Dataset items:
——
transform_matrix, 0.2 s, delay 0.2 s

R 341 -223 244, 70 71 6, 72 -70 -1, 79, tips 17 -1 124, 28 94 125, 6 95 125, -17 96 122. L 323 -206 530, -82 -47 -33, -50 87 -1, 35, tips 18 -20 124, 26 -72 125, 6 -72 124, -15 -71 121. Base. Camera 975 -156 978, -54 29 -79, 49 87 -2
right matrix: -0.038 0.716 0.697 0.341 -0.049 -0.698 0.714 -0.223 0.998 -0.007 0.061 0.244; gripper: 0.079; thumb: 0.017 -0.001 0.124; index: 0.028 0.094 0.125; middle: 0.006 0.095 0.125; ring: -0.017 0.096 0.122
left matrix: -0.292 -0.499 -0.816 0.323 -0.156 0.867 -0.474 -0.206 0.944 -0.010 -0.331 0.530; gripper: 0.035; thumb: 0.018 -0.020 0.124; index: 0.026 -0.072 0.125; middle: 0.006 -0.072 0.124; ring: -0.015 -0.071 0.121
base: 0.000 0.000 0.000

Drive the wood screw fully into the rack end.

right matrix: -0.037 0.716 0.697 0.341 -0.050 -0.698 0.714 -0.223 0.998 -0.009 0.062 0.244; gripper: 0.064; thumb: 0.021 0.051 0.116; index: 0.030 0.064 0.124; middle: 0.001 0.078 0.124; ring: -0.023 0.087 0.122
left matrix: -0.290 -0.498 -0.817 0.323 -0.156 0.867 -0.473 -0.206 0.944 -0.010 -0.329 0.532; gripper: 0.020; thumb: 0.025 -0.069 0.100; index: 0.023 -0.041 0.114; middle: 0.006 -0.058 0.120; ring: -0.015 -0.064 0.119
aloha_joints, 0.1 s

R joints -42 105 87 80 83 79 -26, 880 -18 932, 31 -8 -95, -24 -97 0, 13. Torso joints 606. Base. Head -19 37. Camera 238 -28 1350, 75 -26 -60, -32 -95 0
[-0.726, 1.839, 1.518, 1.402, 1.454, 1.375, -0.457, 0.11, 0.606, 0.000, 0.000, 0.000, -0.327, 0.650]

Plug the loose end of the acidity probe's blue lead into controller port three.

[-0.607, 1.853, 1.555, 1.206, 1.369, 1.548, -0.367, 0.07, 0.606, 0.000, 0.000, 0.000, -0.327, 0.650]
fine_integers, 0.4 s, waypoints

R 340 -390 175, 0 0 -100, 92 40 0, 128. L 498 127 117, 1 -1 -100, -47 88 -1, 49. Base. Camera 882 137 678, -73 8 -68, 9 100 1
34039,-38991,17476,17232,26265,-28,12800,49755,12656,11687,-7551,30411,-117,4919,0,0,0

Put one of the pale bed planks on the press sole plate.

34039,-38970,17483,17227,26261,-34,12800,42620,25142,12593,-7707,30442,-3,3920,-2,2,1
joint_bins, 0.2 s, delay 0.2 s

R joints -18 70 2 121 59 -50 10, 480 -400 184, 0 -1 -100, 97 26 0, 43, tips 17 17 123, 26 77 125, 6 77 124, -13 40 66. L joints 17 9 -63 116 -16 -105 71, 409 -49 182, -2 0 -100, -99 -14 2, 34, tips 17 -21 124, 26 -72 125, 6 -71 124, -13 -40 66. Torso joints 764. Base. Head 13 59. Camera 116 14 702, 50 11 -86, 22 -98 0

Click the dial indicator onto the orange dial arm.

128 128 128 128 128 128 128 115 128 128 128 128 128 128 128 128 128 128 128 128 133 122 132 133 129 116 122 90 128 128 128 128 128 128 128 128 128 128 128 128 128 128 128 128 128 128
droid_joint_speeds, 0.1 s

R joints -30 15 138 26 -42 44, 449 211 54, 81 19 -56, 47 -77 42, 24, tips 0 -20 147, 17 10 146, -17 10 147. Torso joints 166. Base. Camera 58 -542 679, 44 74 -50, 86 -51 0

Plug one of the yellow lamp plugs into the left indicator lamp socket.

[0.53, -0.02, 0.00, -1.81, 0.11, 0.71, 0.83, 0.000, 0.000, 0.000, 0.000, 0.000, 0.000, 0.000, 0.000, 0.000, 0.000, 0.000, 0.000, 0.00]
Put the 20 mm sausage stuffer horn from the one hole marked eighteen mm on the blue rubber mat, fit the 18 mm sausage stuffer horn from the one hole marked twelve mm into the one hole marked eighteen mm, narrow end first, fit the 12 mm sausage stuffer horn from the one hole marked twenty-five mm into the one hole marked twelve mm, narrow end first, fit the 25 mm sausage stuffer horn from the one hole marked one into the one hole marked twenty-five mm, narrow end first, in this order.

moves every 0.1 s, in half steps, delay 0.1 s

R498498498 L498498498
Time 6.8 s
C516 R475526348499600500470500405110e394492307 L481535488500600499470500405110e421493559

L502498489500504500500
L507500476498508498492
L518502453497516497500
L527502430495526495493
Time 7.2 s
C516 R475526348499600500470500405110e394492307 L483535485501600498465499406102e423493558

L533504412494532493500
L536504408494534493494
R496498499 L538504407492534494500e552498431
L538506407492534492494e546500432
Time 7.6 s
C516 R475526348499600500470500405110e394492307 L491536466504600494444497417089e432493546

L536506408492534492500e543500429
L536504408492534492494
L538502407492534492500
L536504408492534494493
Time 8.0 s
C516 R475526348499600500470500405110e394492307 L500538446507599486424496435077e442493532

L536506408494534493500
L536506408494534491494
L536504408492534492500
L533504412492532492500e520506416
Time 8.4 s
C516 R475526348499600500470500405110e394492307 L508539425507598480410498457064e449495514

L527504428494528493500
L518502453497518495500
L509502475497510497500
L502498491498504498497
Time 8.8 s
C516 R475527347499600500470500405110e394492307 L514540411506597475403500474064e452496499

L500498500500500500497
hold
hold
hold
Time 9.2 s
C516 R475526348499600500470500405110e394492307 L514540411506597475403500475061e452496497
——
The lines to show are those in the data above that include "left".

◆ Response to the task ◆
left matrix: -0.292 -0.499 -0.816 0.323 -0.156 0.867 -0.474 -0.206 0.944 -0.010 -0.331 0.530; gripper: 0.035; thumb: 0.018 -0.020 0.124; index: 0.026 -0.072 0.125; middle: 0.006 -0.072 0.124; ring: -0.015 -0.071 0.121
left matrix: -0.290 -0.498 -0.817 0.323 -0.156 0.867 -0.473 -0.206 0.944 -0.010 -0.329 0.532; gripper: 0.020; thumb: 0.025 -0.069 0.100; index: 0.023 -0.041 0.114; middle: 0.006 -0.058 0.120; ring: -0.015 -0.064 0.119
Plug one of the yellow lamp plugs into the left indicator lamp socket.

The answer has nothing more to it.